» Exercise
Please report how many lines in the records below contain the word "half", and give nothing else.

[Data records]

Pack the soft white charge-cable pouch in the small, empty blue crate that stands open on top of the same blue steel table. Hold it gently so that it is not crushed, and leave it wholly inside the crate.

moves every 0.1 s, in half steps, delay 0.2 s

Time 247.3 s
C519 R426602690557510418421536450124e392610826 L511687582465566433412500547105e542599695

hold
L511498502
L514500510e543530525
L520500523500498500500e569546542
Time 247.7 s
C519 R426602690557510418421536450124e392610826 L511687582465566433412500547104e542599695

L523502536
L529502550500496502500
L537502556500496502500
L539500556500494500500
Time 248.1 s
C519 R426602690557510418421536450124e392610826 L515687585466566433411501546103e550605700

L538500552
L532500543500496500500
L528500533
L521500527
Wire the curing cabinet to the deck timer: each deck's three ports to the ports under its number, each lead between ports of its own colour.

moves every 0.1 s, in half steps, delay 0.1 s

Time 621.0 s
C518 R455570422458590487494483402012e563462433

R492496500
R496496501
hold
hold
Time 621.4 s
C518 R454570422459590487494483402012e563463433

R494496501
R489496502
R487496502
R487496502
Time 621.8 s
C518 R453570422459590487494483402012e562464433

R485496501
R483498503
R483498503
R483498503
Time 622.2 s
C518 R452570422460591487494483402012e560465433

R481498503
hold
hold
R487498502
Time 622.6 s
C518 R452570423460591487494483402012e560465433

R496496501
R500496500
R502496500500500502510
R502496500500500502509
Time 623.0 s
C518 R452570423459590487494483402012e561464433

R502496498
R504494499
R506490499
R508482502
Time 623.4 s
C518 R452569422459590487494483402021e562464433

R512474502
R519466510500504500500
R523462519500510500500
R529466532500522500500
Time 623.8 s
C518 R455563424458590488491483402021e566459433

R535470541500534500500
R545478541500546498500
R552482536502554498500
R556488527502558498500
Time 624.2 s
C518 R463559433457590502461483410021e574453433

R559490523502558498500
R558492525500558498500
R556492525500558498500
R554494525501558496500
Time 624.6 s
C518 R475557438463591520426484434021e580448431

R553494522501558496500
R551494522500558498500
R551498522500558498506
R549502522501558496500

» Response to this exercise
2